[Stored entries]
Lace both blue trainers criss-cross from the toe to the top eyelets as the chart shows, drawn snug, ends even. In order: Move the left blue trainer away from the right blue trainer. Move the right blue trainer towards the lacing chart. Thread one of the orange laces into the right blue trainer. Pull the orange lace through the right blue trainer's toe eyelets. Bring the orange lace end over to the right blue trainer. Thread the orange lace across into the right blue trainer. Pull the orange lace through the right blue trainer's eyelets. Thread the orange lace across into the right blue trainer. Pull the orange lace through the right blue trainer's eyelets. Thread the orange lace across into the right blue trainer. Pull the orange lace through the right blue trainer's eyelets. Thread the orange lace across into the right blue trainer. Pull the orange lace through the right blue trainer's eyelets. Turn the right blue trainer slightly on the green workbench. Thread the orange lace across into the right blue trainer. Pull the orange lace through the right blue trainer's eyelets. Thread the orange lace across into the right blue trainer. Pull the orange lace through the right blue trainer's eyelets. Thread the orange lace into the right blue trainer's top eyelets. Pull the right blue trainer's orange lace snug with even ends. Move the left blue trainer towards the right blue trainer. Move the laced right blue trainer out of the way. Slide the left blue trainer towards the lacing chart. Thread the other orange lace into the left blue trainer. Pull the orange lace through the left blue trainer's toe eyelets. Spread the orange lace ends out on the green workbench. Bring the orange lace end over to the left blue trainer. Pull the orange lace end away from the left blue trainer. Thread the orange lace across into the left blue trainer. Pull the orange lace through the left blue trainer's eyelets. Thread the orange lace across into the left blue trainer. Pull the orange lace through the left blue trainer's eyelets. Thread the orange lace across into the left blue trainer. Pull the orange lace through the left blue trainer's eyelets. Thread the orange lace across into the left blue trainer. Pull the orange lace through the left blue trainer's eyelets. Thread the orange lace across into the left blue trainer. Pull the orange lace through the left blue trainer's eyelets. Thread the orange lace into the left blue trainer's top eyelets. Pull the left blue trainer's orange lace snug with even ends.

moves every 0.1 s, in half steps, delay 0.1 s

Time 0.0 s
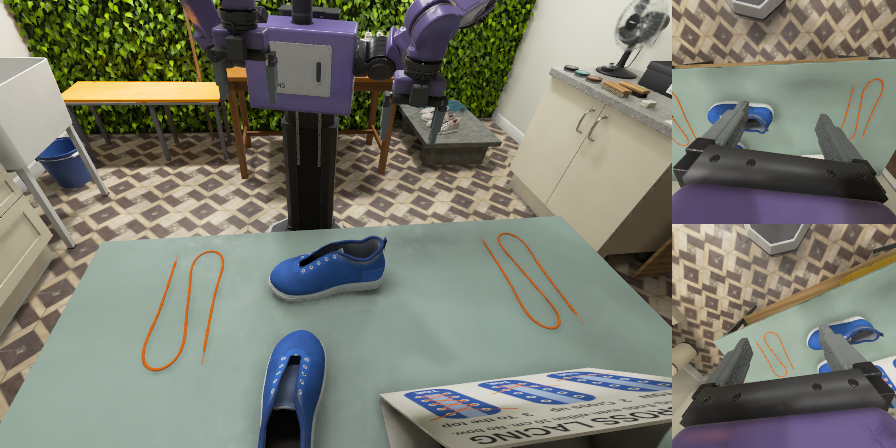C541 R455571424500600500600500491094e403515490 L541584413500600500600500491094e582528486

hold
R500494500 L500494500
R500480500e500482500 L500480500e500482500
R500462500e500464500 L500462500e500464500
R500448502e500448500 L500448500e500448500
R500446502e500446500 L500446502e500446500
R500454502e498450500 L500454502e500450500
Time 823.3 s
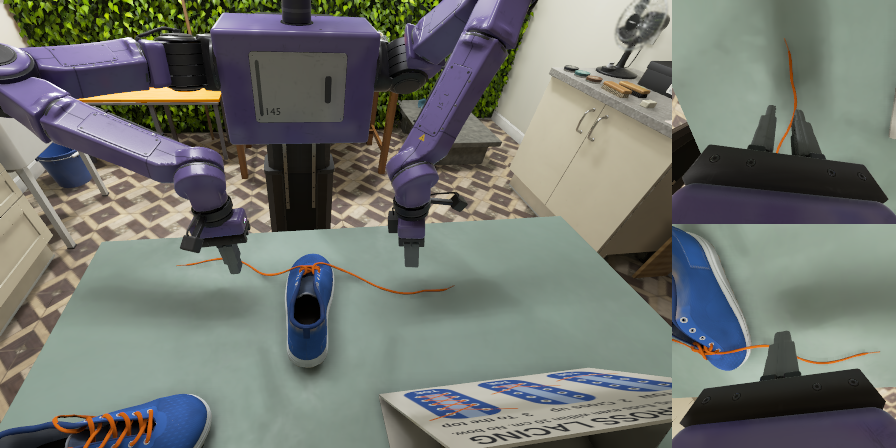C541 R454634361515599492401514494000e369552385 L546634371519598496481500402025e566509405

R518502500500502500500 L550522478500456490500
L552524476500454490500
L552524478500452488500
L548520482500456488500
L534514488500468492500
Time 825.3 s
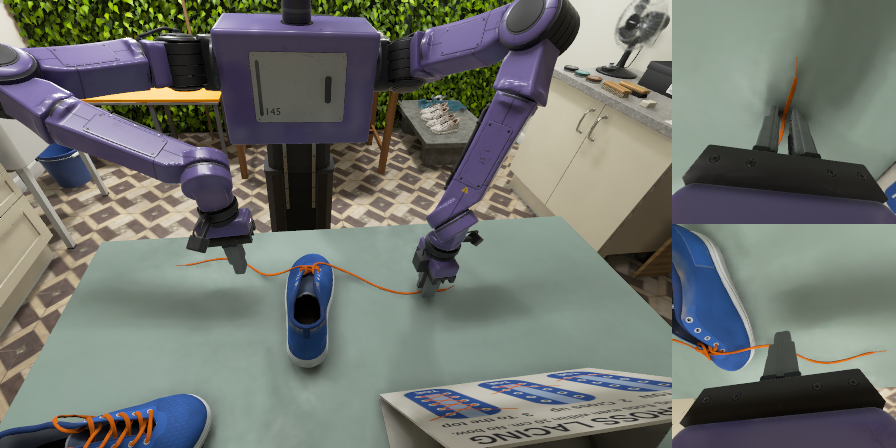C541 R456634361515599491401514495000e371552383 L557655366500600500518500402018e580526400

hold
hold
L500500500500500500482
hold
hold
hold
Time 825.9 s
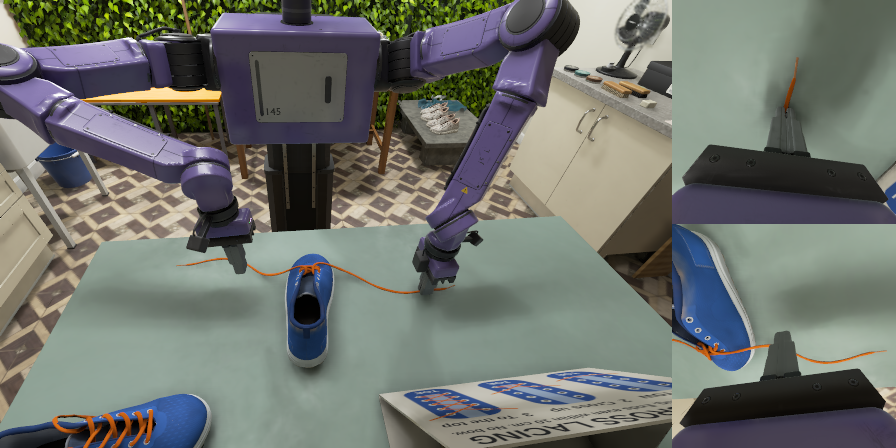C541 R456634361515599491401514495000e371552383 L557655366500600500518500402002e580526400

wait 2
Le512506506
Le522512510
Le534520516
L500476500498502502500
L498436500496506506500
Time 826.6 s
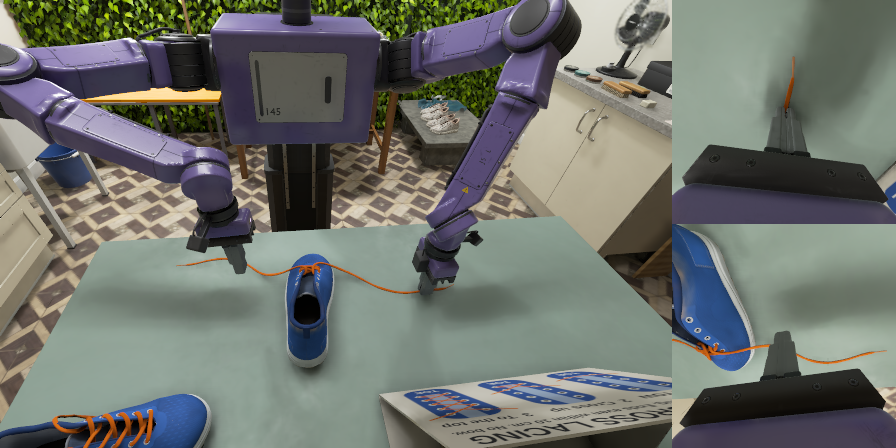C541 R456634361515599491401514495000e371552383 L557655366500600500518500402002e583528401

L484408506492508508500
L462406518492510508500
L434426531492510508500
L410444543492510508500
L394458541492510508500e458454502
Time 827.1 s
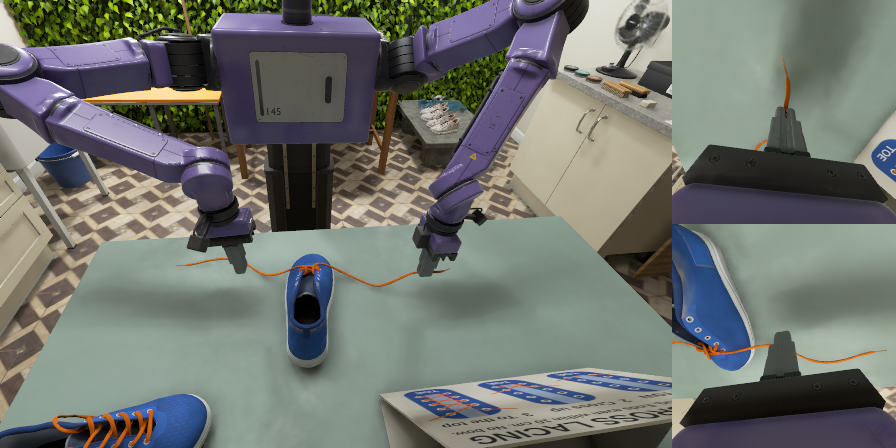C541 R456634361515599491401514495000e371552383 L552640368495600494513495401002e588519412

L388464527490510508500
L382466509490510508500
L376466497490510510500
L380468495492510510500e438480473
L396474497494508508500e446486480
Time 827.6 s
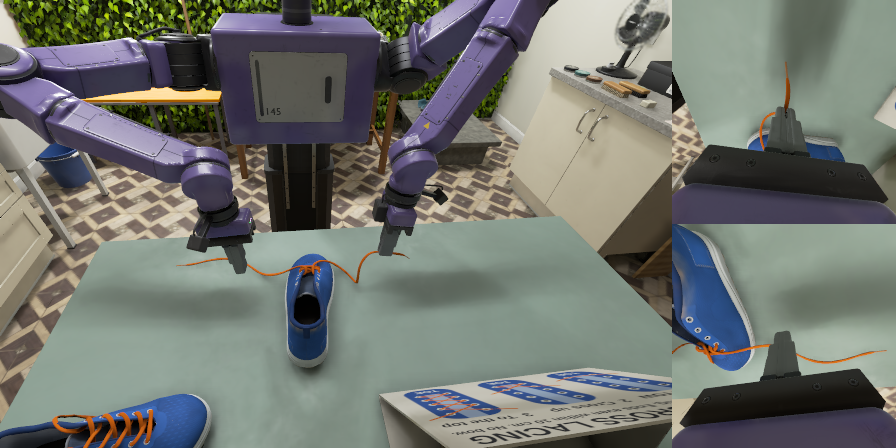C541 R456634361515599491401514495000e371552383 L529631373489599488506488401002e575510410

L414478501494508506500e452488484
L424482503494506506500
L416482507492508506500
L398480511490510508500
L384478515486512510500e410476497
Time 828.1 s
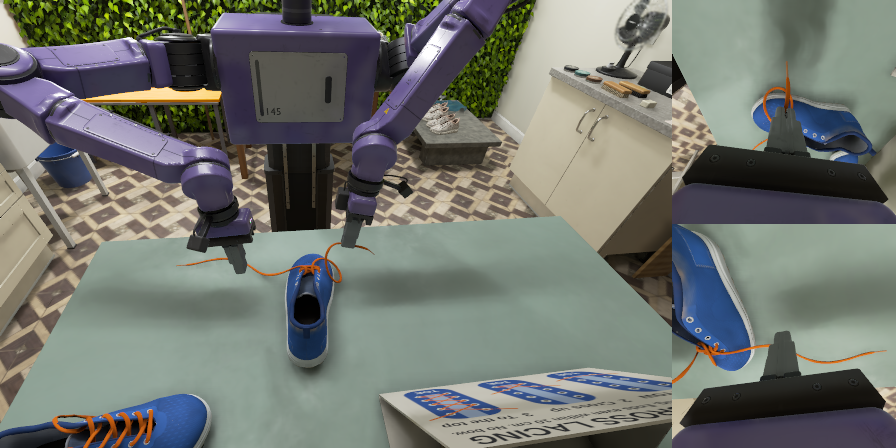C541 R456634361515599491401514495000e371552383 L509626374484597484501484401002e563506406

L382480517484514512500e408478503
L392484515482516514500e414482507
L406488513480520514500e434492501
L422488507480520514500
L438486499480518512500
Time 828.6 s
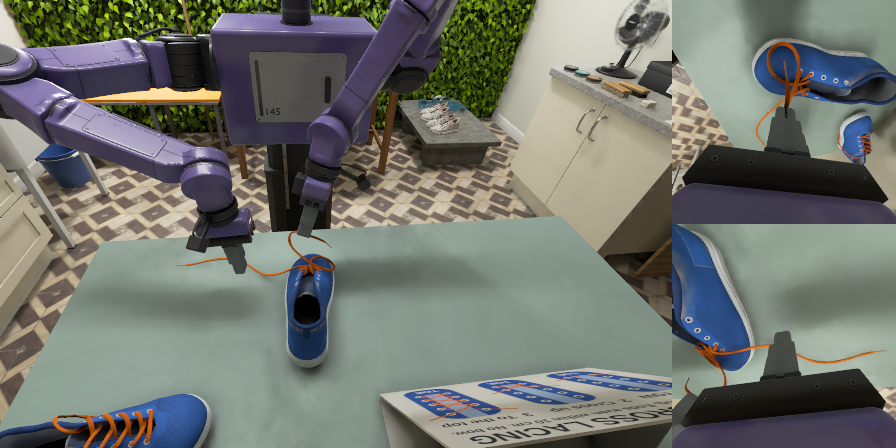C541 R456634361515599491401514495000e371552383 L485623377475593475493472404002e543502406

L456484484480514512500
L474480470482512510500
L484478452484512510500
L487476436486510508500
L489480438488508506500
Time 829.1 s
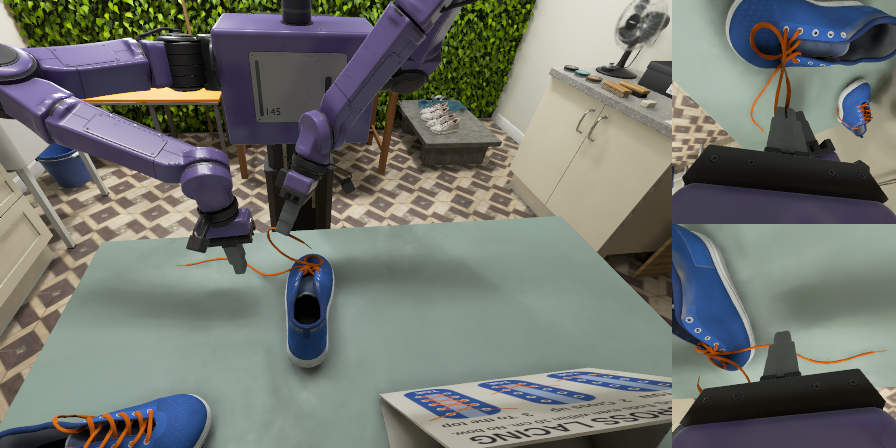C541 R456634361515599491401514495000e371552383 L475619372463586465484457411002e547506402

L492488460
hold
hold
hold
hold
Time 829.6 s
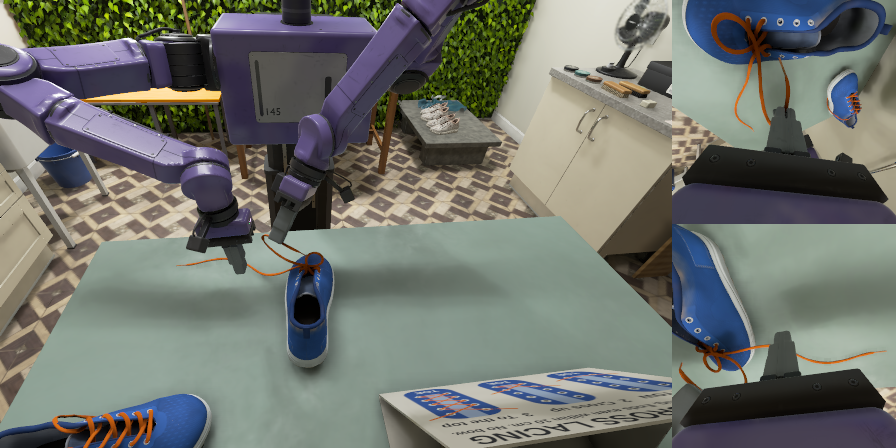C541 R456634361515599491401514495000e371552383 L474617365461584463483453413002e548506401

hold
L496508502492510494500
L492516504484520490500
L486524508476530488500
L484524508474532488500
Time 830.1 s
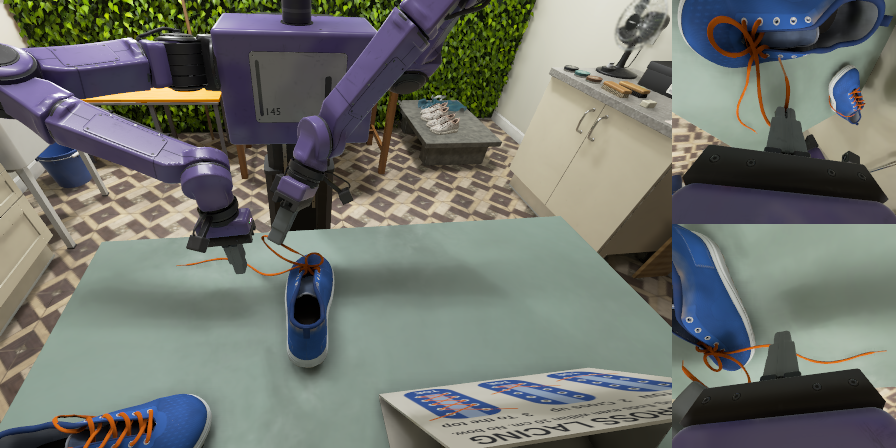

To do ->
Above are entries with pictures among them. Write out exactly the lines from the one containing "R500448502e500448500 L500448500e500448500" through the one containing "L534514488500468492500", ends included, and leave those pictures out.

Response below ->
R500448502e500448500 L500448500e500448500
R500446502e500446500 L500446502e500446500
R500454502e498450500 L500454502e500450500
Time 823.3 s
C541 R454634361515599492401514494000e369552385 L546634371519598496481500402025e566509405

R518502500500502500500 L550522478500456490500
L552524476500454490500
L552524478500452488500
L548520482500456488500
L534514488500468492500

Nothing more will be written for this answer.